Pages

Monday, February 08, 2010

Overlay Transport Virtualization

I am seeing quite a few comments appearing regarding Cisco Overlay Transport Virtualisation recently so I figured it was worth commenting on.

One element of Cloud is being able to easily move workloads around, in and out. The harder this is the more difficult the adoption. If you have ever architected or even harder, implemented, a DR solution you know that re-addressing the networking for a pile of machines can be either difficult, "non-trivial" or just down right impossible. At the same time we see companies such as EMC and F5 working on doing VMotion across sites.

An outcome of this workload migration into the Cloud and long term VMotion across sites is the spreading of layer 2 networks across physical sites. Of course this can be done today but there are all sorts of limitations and difficult bits.

Cisco have been working hard on this problem and have come up with Overlay Transport Virtualization (OTV).

Some big players such as Terremark have been trailing OTV, interconnecting three of their data centres. "[...] the company likes what it has seen as an early beta tester of OTV and the Nexus 7000 switches it runs on. Interconnecting data centers takes minutes instead of several hours, says Mike Duckett, Terremark’s general manager of network services." You can read more about Terremark and OTV at this Network World article.

Also, Omar Sultan of Cisco has posted some initial information and a video [shown below] detailing more about OTV.


Its important to note that at the moment OTV is a "Nexus 7000 specific feature" and that they are looking at supporting other platforms and submitting to the standards bodies. I think this is critical for Cisco, there is a lot of Catalyst 6500's out there and not all enterprises may be willing to migrate to the higher end Nexus rage yet without having all of the service modules available.

If you are thinking Cloud for the Enterprise, then my advise is you want to keep an eye on OTV.

Rodos

Saturday, February 06, 2010

Cisco sells over 400 UCS systems and executives bullish on VCE

Cisco had their quarterly quarter earnings call a few days ago [transcript care of Seeking Alpha]. These things are really interesting and I am starting to follow them. The senior people give some good summary of they latest goings on in their company and the analysts usually ask some good questions.

A few comments were made about Cisco UCS.
  • Chambers : "Our UCS numbers are still in the early stage of customer acceptance and palettes, but again showed sequential (inaudible) rates of over 100% and now over 400 customers have ordered from Cisco."
  • Chambers : "So in terms of the datacenter area we're starting to win the architectural battles, you're seeing the value on BTE with EMC and BM where you're seeing that it isn't about server standalone technology. We have no interest in that, but architectural plays. We're off to a good start. "
Interesting, 400 customers of which some would be large and some small purchases (remember how much UCS kit was at VMworld last year!). Also that the top brass view UCS as an architectural play. Interesting to see the reference to VCE (I think the BTE and BM are transcript errors for VCE and VM). Its not about isolated server technology.

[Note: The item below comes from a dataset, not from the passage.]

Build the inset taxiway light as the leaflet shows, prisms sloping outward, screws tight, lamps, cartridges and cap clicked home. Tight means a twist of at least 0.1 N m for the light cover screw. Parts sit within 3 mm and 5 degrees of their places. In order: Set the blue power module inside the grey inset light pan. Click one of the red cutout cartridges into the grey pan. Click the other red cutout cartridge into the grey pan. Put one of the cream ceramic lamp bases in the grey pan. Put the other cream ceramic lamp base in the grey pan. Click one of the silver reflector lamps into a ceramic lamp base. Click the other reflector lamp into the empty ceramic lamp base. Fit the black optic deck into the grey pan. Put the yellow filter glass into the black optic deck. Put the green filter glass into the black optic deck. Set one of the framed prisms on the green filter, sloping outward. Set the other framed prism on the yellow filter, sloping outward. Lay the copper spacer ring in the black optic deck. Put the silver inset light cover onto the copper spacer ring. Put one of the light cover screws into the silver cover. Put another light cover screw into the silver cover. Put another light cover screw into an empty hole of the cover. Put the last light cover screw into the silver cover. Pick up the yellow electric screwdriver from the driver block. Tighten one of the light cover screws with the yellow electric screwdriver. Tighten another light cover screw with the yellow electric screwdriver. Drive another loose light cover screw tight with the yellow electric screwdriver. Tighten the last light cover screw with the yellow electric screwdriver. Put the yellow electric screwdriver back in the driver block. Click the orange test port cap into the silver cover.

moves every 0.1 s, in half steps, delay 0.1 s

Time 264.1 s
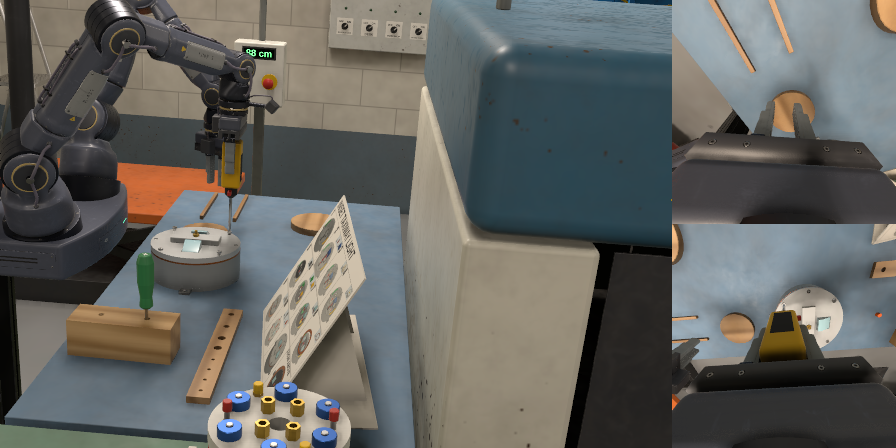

There was a longer question and answer on UCS.
Richard Gardner – Citigroup

Okay great. Well, most of my questions have been answered, but I did want to ask you where you're seeing the most success in UCS? You're obviously on a pretty good trajectory there quarter to quarter. Where are you seeing the most success in terms of applications in workloads? Can you talk about who you go up against most often in competitive bidding situations? And why customers choice UCS over competing products when they (inaudible) as your product?

John T. Chambers

Let me take a little bit of cut at it, but I want to also not mislead you. We’re just up to 400 customers. Most of those are doing pilots and implementation. How the first couple dozen go in the big account service providers and enterprise to determine how your next wave goes. Why we’re winning, it’s an architectural play. I (inaudible) it’s a very well class product which in my opinion one that is well ahead of our competitors at this point in time. But it’s the architecture and how the network and possessing capability and storage capability comes together with the applications and the cloud. And the ability to build the architectures where many of the costumers are doing net.

Others are doing it and we’ve been surprised a little bit we’re off in the commercial market play with some real leading edge commercial customers just saying, hey, you save so much in terms of my splurge costs. So much in flexibility and you’re headed to where you’re going to go without locking me in and best in class products in each category. We’re going to line with you.

I probably would say, I would poll a discussion on tele-presences for the next quarter call. We’re probably two quarters out from being able to do the same meaningful discussion on the UCS side of the house. So what I think you can say is that we’re not only holding our own in the data center and virtualization. Padma, what you started with Cloud and what we’re really driving through, we’re having very good success with.
So early implementations of UCS have gone into big service providers and enterprise. How the early implementations succeed is key for ongoing success. Again mention of UCS being an architectural play with reference of how it is networking, processing and storage combining to deliver applications and Cloud.

Certainly looks like the stack is important to the executives at Cisco.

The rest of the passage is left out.